In order to sever all connections of the institution to its gloomy past, and thereby to ease the adoption of brave innovations, Luria moved the Talmud Torah from its dirty courtyard, from its old, dark building, to a light, spacious and comfortable building on a clean, broad street. He provided the students with undergarments, shoes and uniforms, thereby turning the poor, shabby, unkempt youths into neat youths. He then began to teach these youths in the style of European educational institutions.

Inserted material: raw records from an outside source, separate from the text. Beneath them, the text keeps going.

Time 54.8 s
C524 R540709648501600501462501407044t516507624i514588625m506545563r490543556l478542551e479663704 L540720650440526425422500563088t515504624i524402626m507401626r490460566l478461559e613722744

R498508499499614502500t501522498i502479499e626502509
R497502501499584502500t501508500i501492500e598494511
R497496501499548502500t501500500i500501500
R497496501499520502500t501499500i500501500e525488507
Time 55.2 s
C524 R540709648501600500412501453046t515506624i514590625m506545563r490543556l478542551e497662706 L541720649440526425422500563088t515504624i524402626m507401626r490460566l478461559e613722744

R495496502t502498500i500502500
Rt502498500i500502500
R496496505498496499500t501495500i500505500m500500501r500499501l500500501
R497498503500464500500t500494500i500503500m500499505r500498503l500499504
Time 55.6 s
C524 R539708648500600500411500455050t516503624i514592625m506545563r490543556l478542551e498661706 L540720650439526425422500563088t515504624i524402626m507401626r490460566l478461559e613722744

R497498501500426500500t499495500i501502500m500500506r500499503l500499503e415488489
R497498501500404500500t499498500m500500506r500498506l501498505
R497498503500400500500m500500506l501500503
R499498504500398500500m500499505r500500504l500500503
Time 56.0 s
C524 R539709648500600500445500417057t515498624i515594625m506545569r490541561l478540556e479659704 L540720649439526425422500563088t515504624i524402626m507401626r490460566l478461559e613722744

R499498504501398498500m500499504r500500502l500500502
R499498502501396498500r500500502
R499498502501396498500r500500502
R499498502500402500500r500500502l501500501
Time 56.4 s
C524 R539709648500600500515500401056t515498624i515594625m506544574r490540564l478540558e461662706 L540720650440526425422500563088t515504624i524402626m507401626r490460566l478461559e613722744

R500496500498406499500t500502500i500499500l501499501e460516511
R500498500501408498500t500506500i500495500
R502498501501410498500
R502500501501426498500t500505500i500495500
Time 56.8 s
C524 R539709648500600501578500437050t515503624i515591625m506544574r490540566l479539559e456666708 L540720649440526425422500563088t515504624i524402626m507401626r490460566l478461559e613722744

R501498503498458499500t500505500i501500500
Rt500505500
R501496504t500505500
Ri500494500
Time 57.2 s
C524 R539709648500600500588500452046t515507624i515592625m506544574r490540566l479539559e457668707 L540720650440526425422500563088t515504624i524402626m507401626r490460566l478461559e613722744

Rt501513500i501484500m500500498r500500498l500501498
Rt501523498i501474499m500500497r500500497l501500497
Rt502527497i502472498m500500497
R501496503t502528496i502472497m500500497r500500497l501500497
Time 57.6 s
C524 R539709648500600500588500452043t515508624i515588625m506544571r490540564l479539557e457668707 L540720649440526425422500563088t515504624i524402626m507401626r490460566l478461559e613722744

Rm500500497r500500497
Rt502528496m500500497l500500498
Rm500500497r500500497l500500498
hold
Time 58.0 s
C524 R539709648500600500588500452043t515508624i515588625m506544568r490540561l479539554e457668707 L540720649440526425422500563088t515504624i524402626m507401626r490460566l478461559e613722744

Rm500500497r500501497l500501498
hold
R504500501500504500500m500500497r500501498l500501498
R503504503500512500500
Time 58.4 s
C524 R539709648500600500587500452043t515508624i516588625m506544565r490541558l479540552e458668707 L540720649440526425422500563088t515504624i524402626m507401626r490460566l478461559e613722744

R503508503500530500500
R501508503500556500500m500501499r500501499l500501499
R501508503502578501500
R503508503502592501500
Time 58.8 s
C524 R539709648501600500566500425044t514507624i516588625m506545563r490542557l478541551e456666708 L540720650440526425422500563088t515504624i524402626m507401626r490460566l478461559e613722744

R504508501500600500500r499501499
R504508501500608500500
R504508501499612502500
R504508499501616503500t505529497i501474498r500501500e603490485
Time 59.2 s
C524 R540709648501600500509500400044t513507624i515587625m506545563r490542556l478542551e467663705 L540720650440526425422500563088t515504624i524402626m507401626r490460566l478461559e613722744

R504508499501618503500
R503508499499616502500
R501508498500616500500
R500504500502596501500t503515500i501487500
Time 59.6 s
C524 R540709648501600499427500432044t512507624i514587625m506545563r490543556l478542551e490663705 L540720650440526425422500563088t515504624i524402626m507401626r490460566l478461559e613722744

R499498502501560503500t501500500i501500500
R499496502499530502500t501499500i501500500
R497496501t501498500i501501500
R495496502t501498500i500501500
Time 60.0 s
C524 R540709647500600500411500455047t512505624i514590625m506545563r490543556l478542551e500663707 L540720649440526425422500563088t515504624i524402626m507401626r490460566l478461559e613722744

Instead of the lackadaisical teaching methodology focusing solely on Talmud, he introduced a curriculum with various subjects to the Talmud Torah. The subjects included Bible, Talmud, morality, Hebrew, Russian, arithmetic, geography and penmanship. The unenlightened teachers who had no concept of pedagogy cleared their spaces for wise teachers, including Liebman[4] for Jewish studies and Y. Levin for general studies. The former was known as an expert in Talmud and as a great scholar of the Hebrew language. He was known for his pedagogical activity in the city of Vilna. The latter was one of the best private teachers in the city of Minsk. In addition to these senior teachers, there were junior teachers who were later assisted by assistants chosen from amongst the best of the students. Diligent supervision was imposed upon the school staff, with support for the diligent and proper teachers, and penalties for those who were lax. The living spirit in all of the new order, both administrative and pedagogical, was the supervisor himself – David Luria, who worked day and night in nurturing the institution which he established. He encouraged the teachers and students, removed obstacles, and fine tuned the educational methodologies without holding back from making expenditures from his own private funds, for the financial means of the Talmud Torah were, as usual, quite restricted. It is a wonder how an autodidact who never studied in a formal school could perform so well in the pedagogical field and conduct the school in such a practical manner that was impressive to any professional pedagogue who followed his professional career for a long period. Luria knew very well how and with what to influence the hearts of his young charges who came into his care half wild. He knew how to inspire in this unruly mass the love of order, cleanliness, intellectual development, and moral completion. In short, he knew – and he was almost the only one who knew – how to raise the Talmud Torah student from the darkness and march him toward light. From where did he draw his knowledge and abilities? Apparently, from his honest diligence and burning love for the enterprise which he loved to serve.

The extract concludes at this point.